As large language models like GPT-4 and Gemini continue to advance, researchers are exploring ways to make their predictions more reliable for real-world applications. Confidence calibration remains a major obstacle, as even top-performing models can generate convincingly fluent but inaccurate text.
To address this challenge, Google AI has introduced a new framework called "ASPIRE". ASPIRE stands for Adaptation with Self-Evaluation to Improve Selective Prediction in LLMs. The core idea is to train models to better evaluate the correctness of their own responses on question answering tasks via targeted fine-tuning.
Rather than relying on hand-designed heuristics, ASPIRE exposes models to training data so they learn to distinguish correct versus incorrect answers internally. This self-assessment capability comes from three key stages: task-specific tuning to boost accuracy, sampling high-likelihood candidate answers, and specialized training so models can effectively label these candidates as accurate or not.
Additionally, ASPIRE enables models to output an uncertainty warning like "I don't know!" along with the prediction if the confidence score is low. For instance, if the selection score is just 0.1, indicating doubt in the answer, the LLM can further respond with "I don't know!" to caution users against trusting the output and suggest verifying it via other sources. This transparent signaling of potential inaccuracies serves as an additional reliability safeguard.
Experiments demonstrate ASPIRE significantly outperforms existing selective prediction methods across various question-answering datasets like CoQA, TriviaQA, and SQuAD. Notably, on the CoQA benchmark, ASPIRE improved the Area Under Accuracy-Coverage Curve (AUACC) from 91.23% to 92.63% and the Area Under the Receiver Operating Characteristic Curve (AUROC) from 74.61% to 80.25%.

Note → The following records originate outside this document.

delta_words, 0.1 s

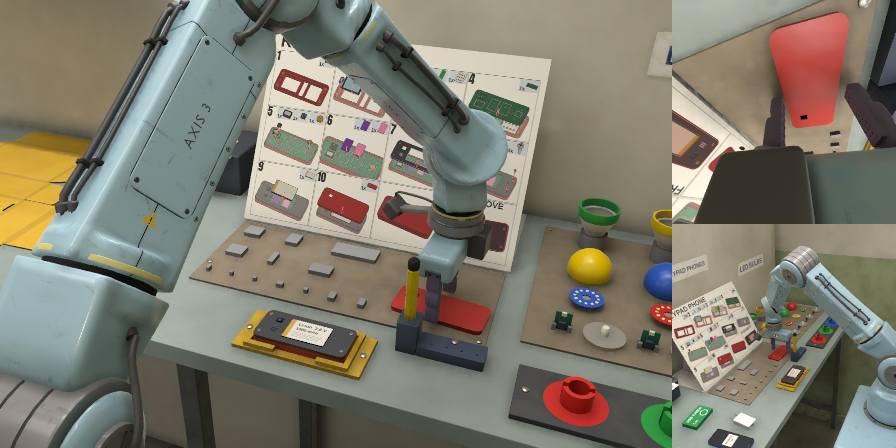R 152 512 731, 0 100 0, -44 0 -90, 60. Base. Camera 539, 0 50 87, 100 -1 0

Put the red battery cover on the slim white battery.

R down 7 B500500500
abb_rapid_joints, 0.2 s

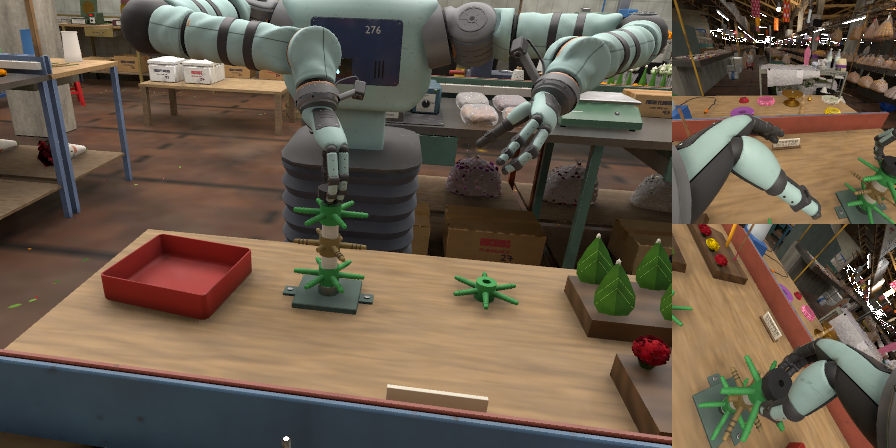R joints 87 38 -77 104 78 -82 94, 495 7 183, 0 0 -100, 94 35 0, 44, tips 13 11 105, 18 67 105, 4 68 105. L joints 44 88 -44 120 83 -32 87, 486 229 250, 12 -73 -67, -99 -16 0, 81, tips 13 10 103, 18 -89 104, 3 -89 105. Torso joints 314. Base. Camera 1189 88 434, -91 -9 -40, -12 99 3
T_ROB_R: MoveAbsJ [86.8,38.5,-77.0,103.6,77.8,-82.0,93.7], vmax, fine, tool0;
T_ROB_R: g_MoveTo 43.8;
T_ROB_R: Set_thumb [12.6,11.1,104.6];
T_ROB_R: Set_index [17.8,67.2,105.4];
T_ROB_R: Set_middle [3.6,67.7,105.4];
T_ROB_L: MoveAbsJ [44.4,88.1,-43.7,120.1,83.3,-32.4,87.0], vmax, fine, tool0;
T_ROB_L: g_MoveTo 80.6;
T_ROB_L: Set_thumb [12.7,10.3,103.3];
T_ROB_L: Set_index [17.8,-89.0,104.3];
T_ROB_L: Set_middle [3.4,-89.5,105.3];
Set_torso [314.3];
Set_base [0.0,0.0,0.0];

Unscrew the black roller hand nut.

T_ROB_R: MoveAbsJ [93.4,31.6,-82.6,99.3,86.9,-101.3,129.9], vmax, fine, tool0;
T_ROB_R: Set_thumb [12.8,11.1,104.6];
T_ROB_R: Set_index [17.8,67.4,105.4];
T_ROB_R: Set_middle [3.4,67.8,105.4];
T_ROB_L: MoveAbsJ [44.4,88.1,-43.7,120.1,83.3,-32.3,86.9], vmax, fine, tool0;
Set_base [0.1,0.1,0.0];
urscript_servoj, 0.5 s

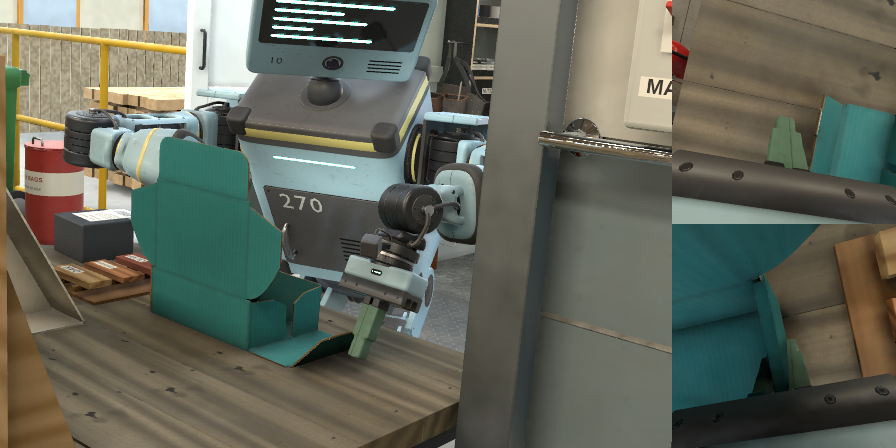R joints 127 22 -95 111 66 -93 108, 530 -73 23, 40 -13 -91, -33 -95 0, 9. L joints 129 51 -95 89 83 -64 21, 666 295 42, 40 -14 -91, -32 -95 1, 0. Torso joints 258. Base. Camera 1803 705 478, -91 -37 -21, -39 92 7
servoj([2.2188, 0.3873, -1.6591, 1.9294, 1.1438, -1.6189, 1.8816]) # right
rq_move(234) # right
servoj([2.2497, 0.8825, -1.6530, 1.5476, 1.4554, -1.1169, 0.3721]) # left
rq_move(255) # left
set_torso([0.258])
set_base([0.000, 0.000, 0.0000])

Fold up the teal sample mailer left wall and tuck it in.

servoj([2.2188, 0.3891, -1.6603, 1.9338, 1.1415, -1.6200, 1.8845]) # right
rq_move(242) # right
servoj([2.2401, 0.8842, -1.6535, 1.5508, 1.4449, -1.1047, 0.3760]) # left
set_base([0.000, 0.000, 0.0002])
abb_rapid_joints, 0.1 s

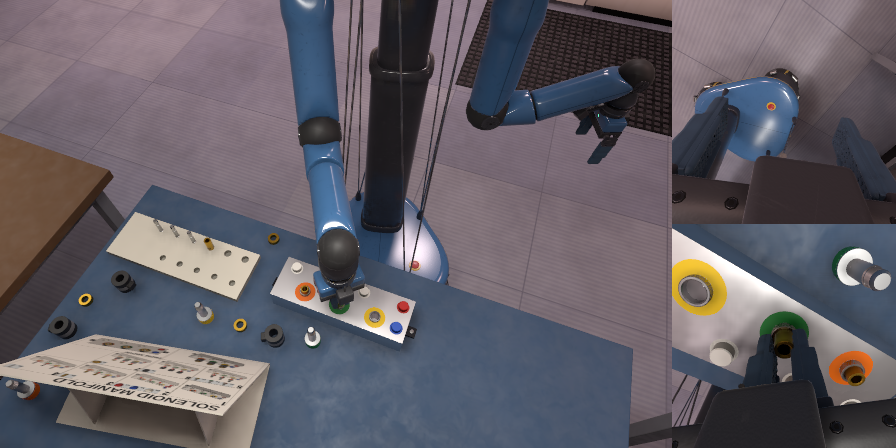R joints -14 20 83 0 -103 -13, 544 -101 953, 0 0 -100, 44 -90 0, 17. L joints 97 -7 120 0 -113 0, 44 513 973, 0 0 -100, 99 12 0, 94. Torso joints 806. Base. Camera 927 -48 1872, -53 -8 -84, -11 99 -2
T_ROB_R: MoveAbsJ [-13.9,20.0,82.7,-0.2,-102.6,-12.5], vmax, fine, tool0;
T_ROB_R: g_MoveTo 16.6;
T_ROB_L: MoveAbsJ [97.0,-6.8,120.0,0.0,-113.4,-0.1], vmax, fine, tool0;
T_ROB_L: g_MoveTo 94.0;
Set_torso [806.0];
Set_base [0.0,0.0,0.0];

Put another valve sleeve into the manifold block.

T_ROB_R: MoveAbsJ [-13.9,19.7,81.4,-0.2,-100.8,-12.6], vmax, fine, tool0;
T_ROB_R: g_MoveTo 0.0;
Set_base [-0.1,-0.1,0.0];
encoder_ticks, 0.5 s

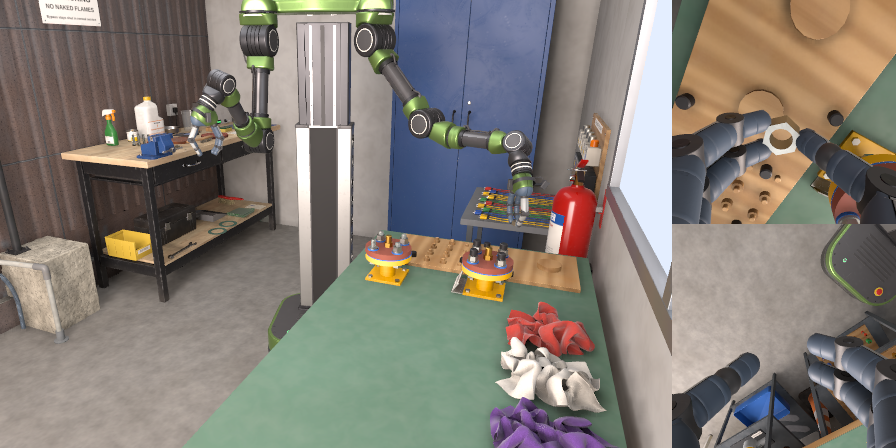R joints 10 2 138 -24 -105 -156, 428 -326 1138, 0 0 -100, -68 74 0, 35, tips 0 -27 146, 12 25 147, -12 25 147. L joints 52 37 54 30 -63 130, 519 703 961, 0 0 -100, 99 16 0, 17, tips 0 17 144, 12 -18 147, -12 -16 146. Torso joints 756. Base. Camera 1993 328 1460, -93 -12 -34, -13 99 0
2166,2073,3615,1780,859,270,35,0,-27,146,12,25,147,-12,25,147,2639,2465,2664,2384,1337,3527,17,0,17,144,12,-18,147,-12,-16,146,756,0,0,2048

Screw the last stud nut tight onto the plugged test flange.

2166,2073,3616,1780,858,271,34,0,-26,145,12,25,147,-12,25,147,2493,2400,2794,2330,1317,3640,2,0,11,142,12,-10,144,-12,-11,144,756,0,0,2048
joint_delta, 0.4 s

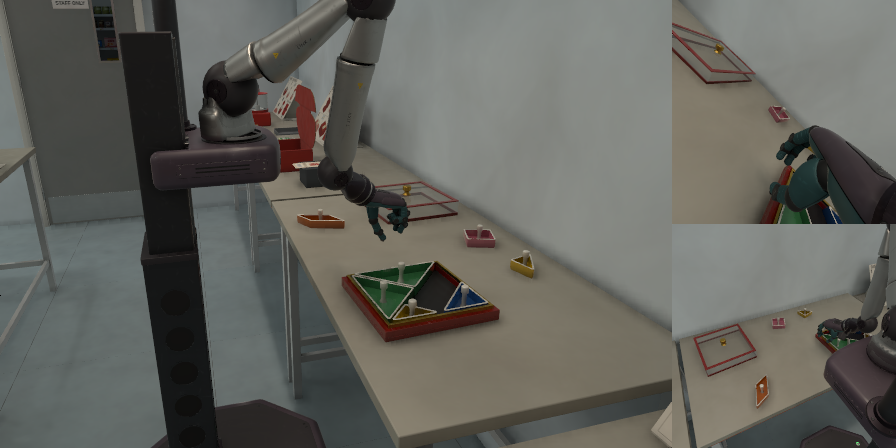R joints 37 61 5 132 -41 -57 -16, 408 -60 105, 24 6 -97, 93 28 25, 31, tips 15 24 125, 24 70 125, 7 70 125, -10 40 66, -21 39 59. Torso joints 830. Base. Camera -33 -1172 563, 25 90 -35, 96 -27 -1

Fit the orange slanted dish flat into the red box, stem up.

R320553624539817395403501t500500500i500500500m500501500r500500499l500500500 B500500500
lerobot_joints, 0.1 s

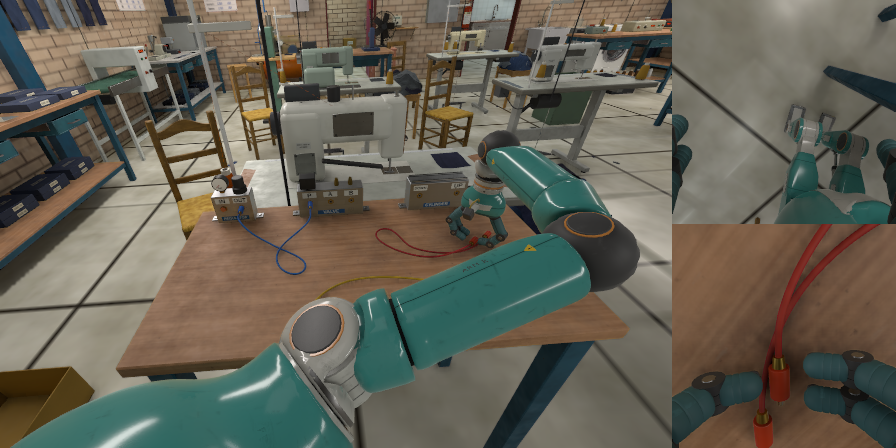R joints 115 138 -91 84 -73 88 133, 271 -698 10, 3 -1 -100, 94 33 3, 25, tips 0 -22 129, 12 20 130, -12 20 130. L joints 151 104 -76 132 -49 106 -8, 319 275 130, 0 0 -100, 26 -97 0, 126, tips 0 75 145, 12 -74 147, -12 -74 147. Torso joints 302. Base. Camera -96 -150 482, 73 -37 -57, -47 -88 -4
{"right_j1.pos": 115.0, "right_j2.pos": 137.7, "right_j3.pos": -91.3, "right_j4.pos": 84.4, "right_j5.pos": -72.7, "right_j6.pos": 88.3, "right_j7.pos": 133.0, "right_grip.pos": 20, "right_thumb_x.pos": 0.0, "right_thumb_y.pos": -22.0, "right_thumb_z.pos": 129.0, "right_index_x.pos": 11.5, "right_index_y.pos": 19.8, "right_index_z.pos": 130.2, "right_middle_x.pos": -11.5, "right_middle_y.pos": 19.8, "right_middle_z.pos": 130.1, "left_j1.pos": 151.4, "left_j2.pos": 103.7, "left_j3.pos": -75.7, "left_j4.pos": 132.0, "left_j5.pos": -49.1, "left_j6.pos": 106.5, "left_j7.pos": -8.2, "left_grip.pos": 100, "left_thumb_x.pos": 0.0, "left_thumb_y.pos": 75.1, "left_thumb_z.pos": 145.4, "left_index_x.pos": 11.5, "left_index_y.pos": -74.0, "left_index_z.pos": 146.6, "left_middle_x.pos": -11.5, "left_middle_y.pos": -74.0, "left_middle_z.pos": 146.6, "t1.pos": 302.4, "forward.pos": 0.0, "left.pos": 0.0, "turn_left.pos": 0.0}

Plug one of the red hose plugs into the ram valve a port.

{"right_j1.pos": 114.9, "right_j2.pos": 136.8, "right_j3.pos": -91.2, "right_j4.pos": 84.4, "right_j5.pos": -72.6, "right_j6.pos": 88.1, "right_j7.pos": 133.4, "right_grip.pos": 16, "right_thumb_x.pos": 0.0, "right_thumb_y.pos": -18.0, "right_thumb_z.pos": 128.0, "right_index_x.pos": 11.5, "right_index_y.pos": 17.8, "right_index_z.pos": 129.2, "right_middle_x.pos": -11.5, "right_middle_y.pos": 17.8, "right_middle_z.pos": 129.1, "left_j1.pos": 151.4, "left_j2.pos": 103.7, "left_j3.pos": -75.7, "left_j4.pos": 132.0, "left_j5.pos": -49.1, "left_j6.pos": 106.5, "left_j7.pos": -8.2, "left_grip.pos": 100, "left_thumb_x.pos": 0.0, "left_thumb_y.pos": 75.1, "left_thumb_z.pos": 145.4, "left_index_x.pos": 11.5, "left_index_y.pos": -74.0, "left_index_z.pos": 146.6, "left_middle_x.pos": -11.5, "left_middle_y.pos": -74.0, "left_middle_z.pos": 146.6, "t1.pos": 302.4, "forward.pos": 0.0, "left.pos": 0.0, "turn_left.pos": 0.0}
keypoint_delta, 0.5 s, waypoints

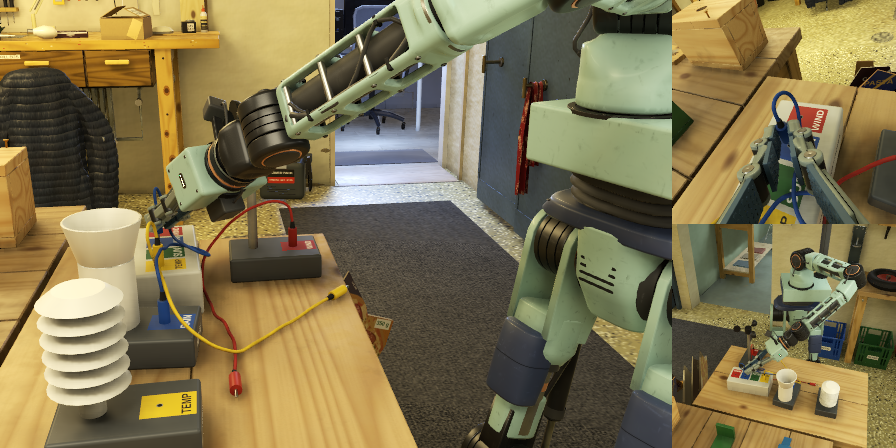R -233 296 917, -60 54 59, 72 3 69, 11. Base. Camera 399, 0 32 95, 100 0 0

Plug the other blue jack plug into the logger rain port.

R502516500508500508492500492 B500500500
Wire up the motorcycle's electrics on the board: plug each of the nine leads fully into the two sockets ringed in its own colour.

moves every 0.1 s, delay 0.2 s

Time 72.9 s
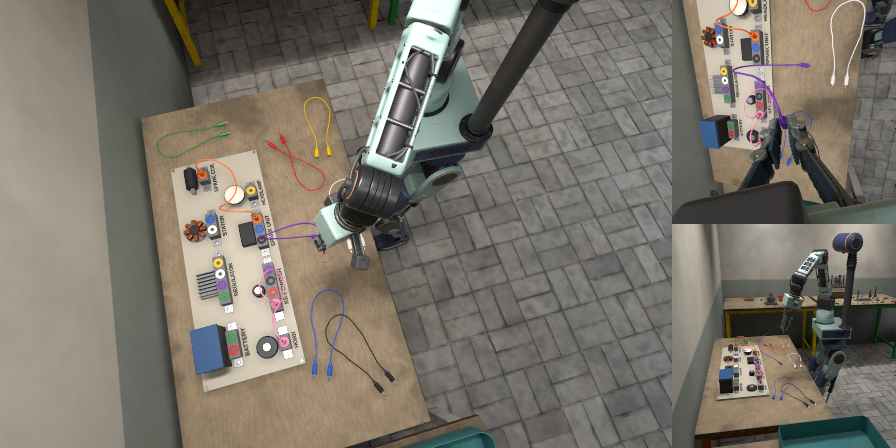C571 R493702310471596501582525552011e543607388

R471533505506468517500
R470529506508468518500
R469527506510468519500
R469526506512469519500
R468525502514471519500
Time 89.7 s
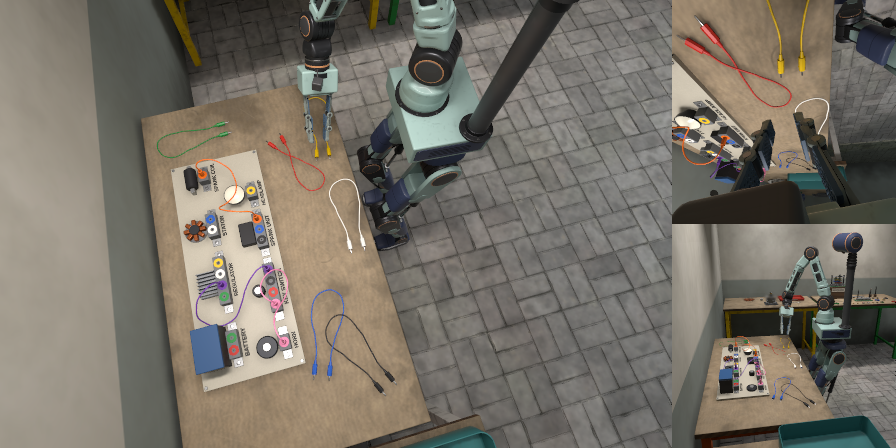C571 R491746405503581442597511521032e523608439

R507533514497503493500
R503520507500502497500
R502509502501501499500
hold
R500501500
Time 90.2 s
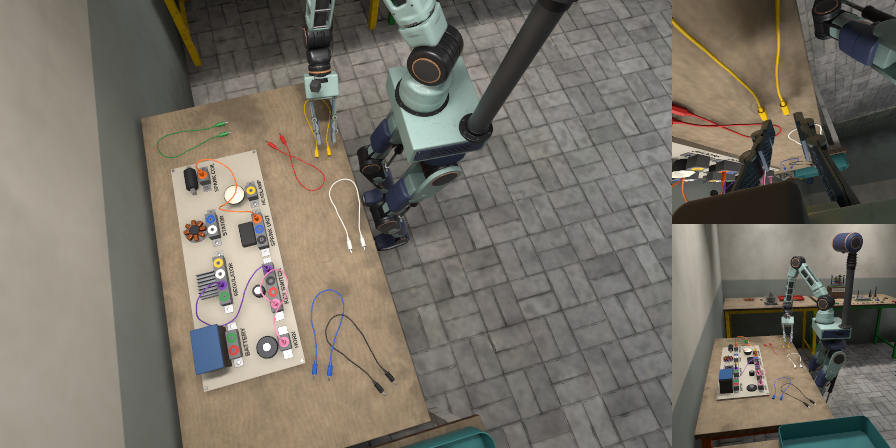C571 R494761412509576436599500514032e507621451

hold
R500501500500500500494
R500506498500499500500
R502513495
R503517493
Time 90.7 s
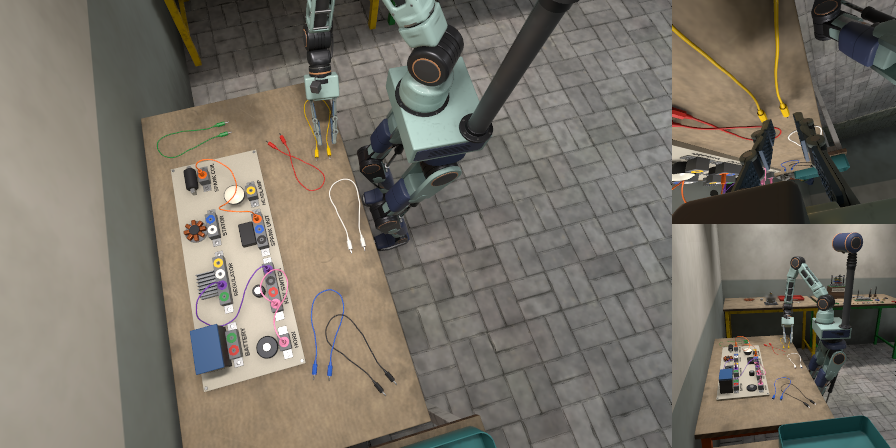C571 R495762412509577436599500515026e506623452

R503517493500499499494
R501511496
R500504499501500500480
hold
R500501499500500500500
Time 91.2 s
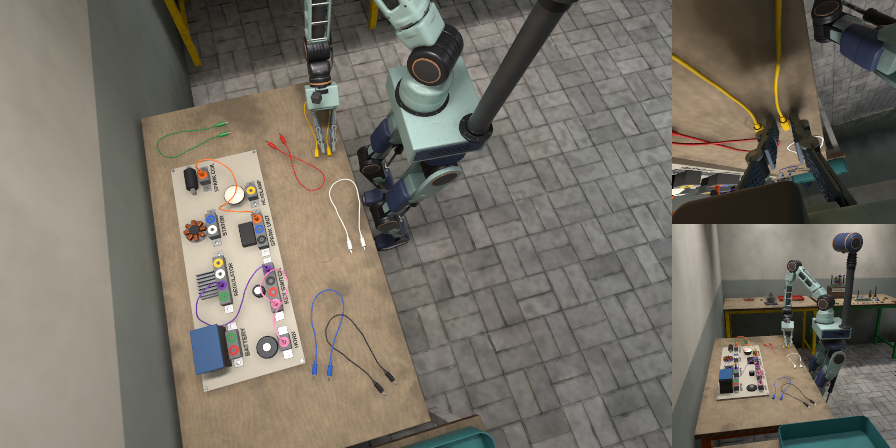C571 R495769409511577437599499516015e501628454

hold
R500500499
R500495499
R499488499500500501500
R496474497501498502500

Intriguingly, smaller models enhanced with ASPIRE also exceeded the selective prediction prowess of larger default models in some cases. The researchers suggest specialized self-evaluation training may prove more valuable than scale for particular applications needing to identify the certainty of model-generated text.
ASPIRE's success in enhancing LLM reliability opens new avenues for their application in critical decision-making fields. The ability of LLMs to discern the accuracy of their predictions holds immense potential in healthcare, legal, and other sensitive sectors where precision is paramount. Boosting self-awareness could complement ongoing advances in underlying model quality on the road to reliable AI.